In Sect. 3, the results obtained using time and phase domain features with SBreathNet architecture are presented for both read and spontaneous speech. It is observed that the performance for spontaneous speech is 0.2 lower compared to that of read speech. The correlation (r-value) between the predictions of read and spontaneous speech across the 100 speakers is 0.59. This suggests that the predicted breathing patterns for the reading and spontaneous tasks of the same speaker have a similarity index of 59%.

Both categories of speech face similar challenges, including ingressiveness and deep valleys, which have a negative impact on the model’s performance. Speakers who exhibit ingressiveness during reading also tend to exhibit the same breathing pattern during spontaneous speech. However, it is not mandatory for the vice-versa to hold true. For instance, speakers with identity 9 and 100 show ingressive patterns while speaking spontaneously but not while reading. Among all the speakers, a total of 14 individuals showcase superior performance in terms of spontaneous speech compared to their performance in read speech. Likewise, 86 speakers demonstrate higher performance in the read speech task.
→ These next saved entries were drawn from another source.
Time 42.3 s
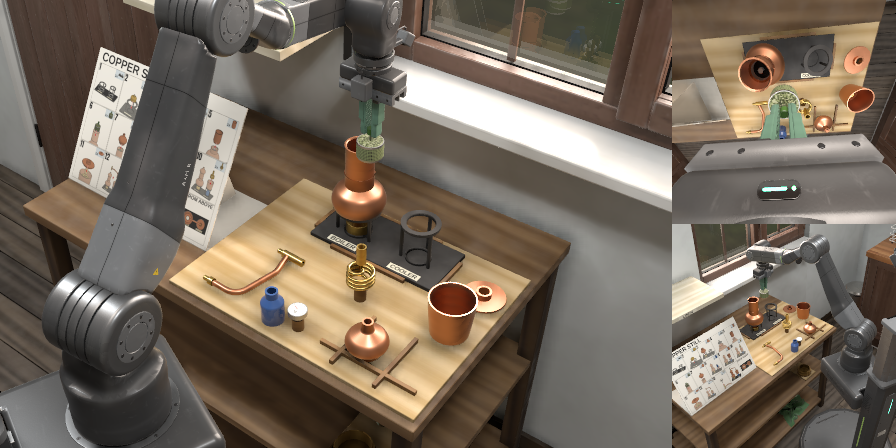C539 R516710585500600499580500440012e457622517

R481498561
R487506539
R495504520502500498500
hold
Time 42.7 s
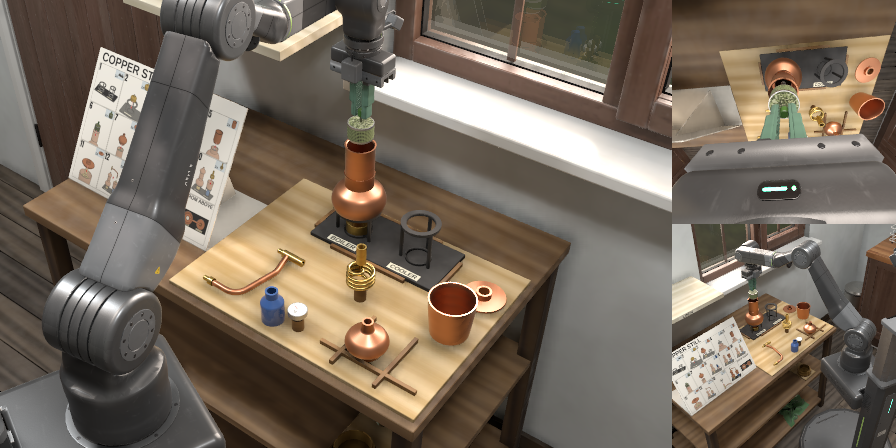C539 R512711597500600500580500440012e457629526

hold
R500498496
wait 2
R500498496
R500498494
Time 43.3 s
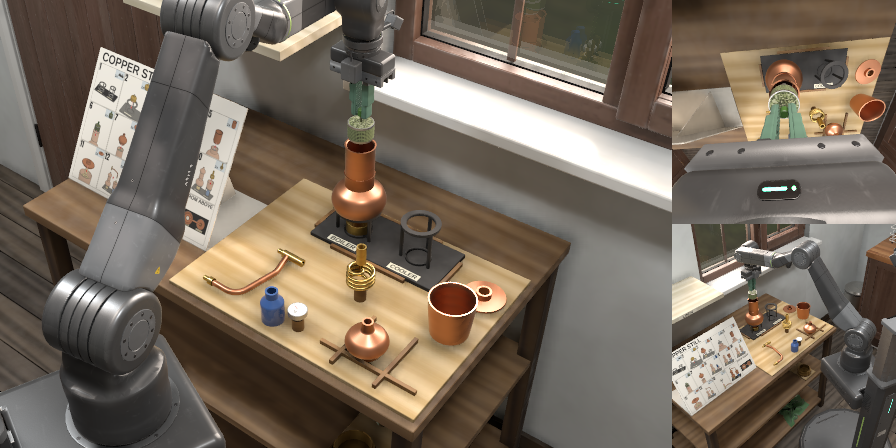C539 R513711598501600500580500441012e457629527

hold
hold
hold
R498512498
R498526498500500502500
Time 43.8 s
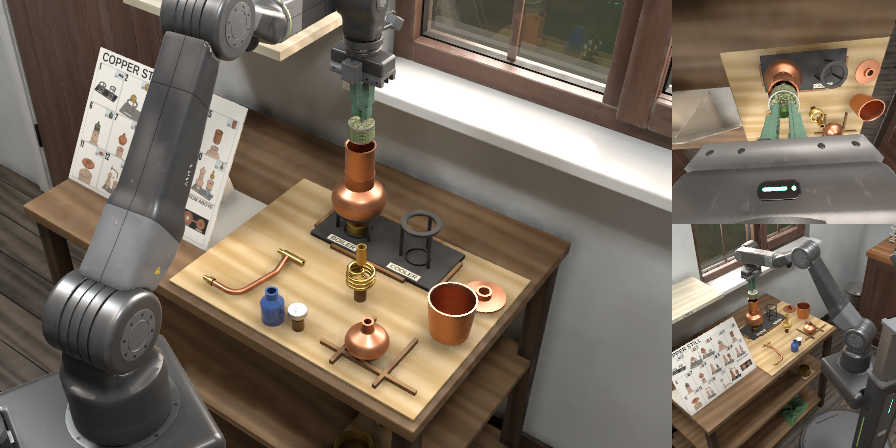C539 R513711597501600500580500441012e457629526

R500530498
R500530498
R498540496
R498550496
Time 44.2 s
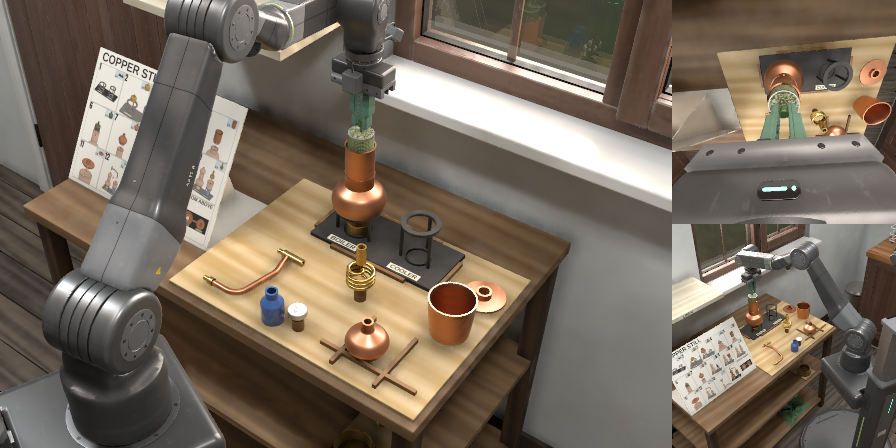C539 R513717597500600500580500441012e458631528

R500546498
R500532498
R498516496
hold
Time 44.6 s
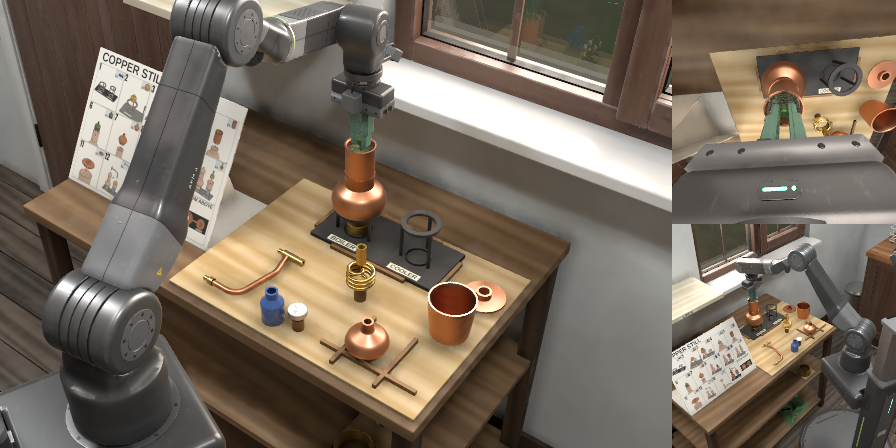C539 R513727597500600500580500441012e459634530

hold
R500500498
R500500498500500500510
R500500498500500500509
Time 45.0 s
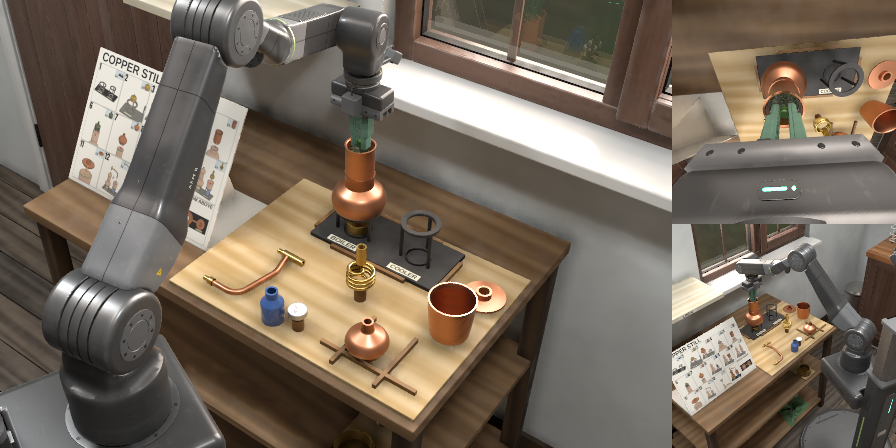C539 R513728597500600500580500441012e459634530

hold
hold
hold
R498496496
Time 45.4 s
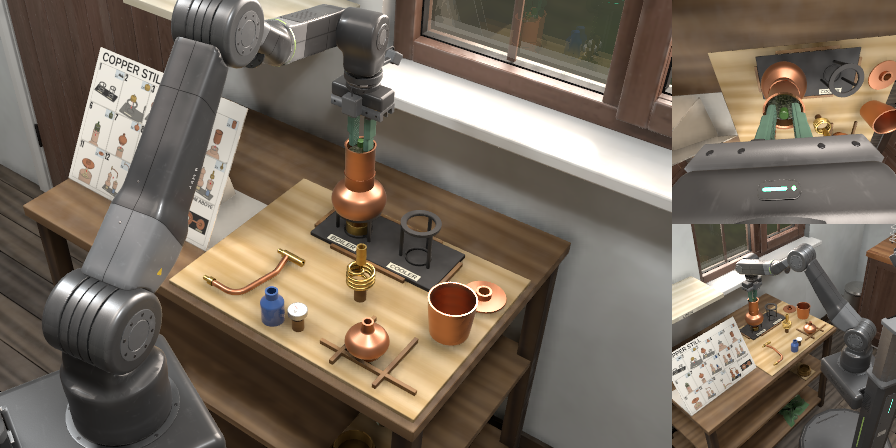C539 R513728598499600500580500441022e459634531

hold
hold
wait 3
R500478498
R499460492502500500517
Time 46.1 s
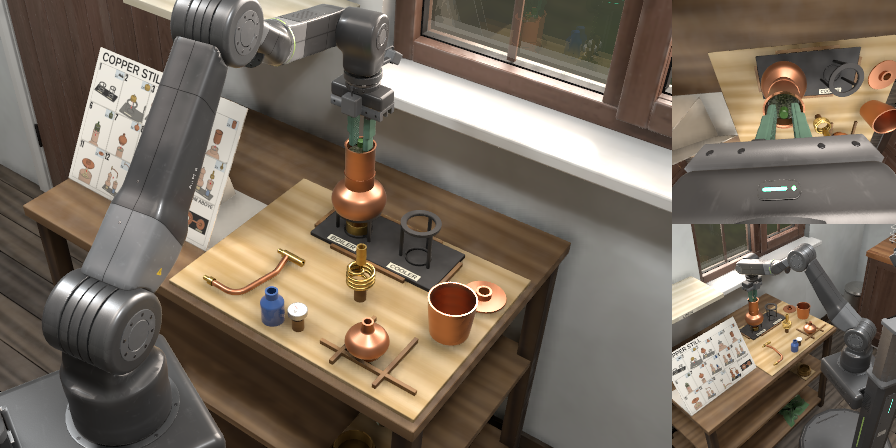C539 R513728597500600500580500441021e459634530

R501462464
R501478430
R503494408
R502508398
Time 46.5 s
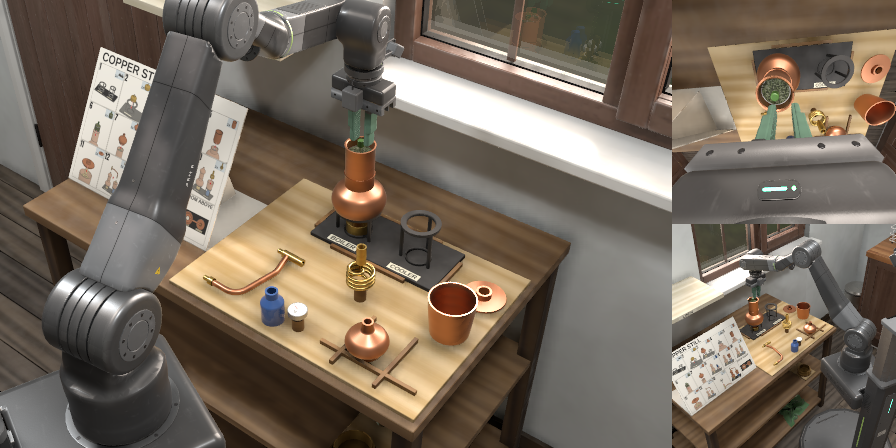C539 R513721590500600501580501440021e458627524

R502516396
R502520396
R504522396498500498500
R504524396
It is observed from the results that extracting breathing patterns for ingressive speech is difficult. To collect more data belonging to ingressive class, we need to understand such speaker characteristics. We asked further questions on physiological and psychological states to the speakers exhibiting ingressiveness in both reading and spontaneous task. The questions about their involvement in sports, yoga, swimming, if they were infected by COVID-19, about respiratory disorder in their family, the sleep quality, and their metabolic, physical and mental health were asked. We also discussed if they find themselves introvert, if they have stage fear and hence practise talking. None of the conditions are found uniform across all the speakers. For all of them, neither they nor anyone in their family have any respiratory disorders. 9 out of 20 common ingressive speakers reported that they are actively involved in sports activities related to athletics. 3 of them were infected by mild COVID-19 and were asymptomatic. The three ingressive speakers whose r-value is found negative in both reading and spontaneous task reported that they are introverts and had stage fear. They have practised speaking skills. This observation matches with the case study performed in [17]. The authors have found that a subject has used inspiratory speech for 6 years as a means of overcoming the communication problems of long-standing adductor spastic dysphonia. These observations show that not only physiological, but behavioural parameters also impact the breathing patterns of an individual.
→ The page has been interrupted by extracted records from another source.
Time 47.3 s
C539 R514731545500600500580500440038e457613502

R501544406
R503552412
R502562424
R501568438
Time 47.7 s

5 Conclusion and Future Work

In this paper, we presented the novel SBreathNet architecture consuming time and phase domain features for the extraction of breathing patterns from speech signals during reading and spontaneous tasks. We performed LOSO analysis to understand the r-value between the predicted and the true breathing patterns for each speaker. The speaker-wise analysis helps in understanding the performance variation across speakers. This also reveals the impact of ingressiveness on the model performance. These observations are not evident from the overall performance of the model. We conclude that LOSO analysis is a strong analysis technique to understand the performance better and identify the challenges in extracting breathing patterns from the speech signals. We have presented the impact of the ingressive speech on the model’s performance in extracting the breathing patterns accurately. Hence, in future work, we will have a focus on collecting more data and identifying ingressive speech.
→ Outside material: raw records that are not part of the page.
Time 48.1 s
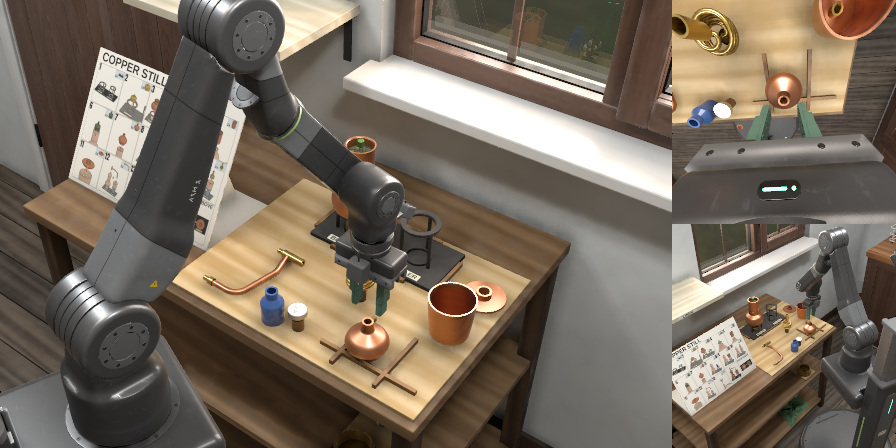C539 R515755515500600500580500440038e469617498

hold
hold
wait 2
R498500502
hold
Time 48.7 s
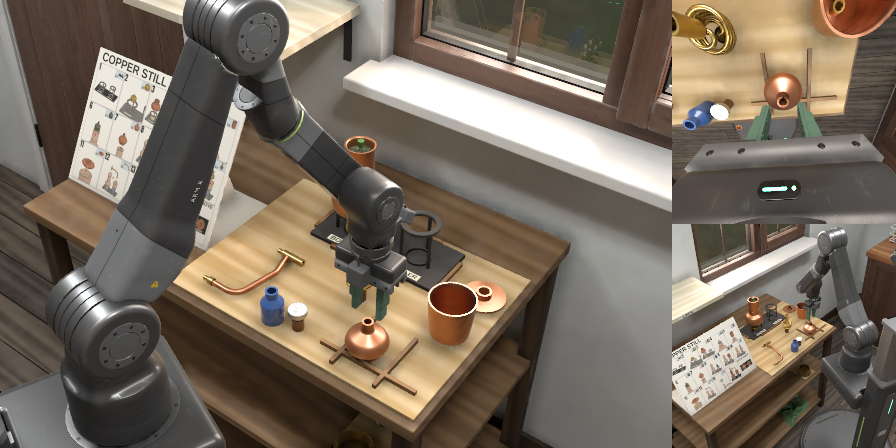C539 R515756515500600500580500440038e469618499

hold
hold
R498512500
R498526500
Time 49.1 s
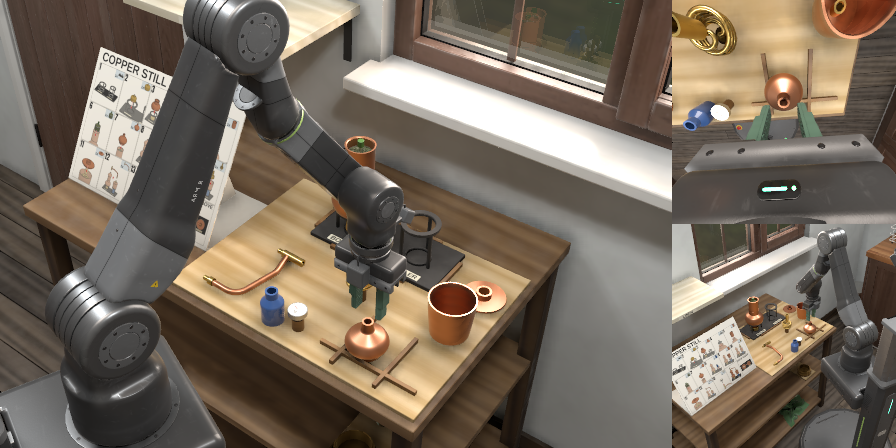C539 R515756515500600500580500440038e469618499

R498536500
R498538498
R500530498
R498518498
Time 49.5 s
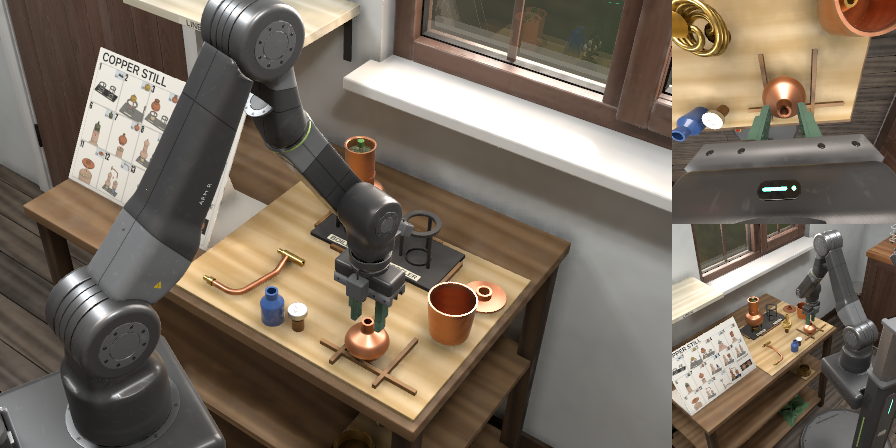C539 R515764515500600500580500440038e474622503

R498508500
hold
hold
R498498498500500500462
During our discussion, we explored the performance of SBreathNet on two speech categories: reading and spontaneous speaking, involving a group of 100 speakers. It was evident that the model achieved superior results in reading speech compared to spontaneous speech. However, both categories encountered common challenges, such as ingressiveness and deep valleys in the breathing patterns. Moreover, the spontaneous speech category presented an additional obstacle: the randomness of breath events, including the start of inhalation and exhalation. We plan to extend our analysis to address these challenges in our future work.